【夏の甲子園2025】横浜の新星・織田翔希が綾羽戦で見せた圧巻の一球とその成長の軌跡
2025年夏の甲子園で、横浜高校の2年生右腕・織田翔希が綾羽戦で見せた衝撃の一球とその成長の軌跡を紹介。

織田翔希の衝撃の一球
2025年8月14日、甲子園球場で行われた横浜(神奈川)対綾羽(滋賀)の2回戦。横浜が0対1とビハインドで迎えた4回裏、マウンドに上がったのは背番号10をつけた2年生右腕・織田翔希だった。
織田の初球は、右打者の外角低めに突き刺さるストレート。捕手を務める駒橋優樹(3年)のミットがピクリとも動かず、見る者に爽快感を与える。その重力に逆らうような美しい軌道と、ボールからほとばしる圧力もインパクト十分。たった1球に、この2年生右腕の末恐ろしい潜在能力と魅力が凝縮されていた。
電光掲示板には、「152キロ」という球速が表示された。甲子園球場のスタンドは「おぉ〜」とどよめいた。だが、スピードガンの数値など、織田のストレートの中身の濃さに比べれば、無機質な数字でしかなかった。
織田の成長の軌跡
織田は村田浩明監督から「ピンチでいつでもいけるように」と言われ、準備していたという。「チームに流れを持っていきたい」という思いを初球のストレートにダイレクトに込めた。
「本当に、あのボールはかかりがよかったです」
織田はそう振り返る。普段から「球速は意識しない」と語っているように、球速より球質を重視する投手だ。それだけに、この1球にはよほどの手応えがあったのだろう。
前回登板だった8日の敦賀気比(福井)戦では、甲子園での初完封勝利を挙げていた。しかし、ストレートに関しては、凄みを感じるような球は少なかった。結果的に無失点に抑えたとはいえ、被安打は7を数えた。奪三振数も3個に留まっている。

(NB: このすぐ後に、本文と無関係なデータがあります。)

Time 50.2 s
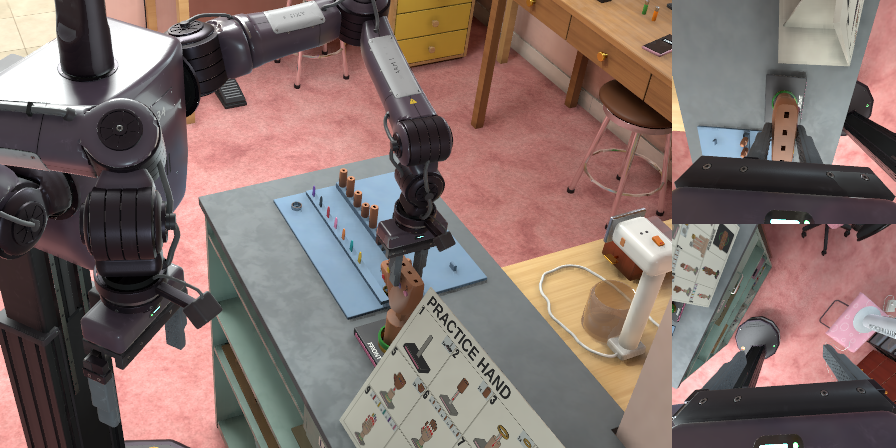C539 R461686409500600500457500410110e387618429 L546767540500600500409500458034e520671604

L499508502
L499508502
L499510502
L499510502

織田自身、この日の投球内容について、「指のかかりが悪かった」「自分の思い描いた軌道で投げられなかった」と振り返っている。ただし、見方を変えれば、指のかかりが悪い状態で実力校を完封してしまうところに、織田の恐ろしさがある。
しかも、この試合は降雨のため、4回の時点で1時間7分の中断を挟んでいる。マウンドがぬかるむ悪条件のなか、緊張感を保ちづらい中断時間を経ても9イニングを投げ切った。投手としてのたくましさを感じさせた、価値のある勝利だった。
柔軟性を見せた敦賀気比戦から一転、綾羽戦の織田は「凄み」を見せつけた。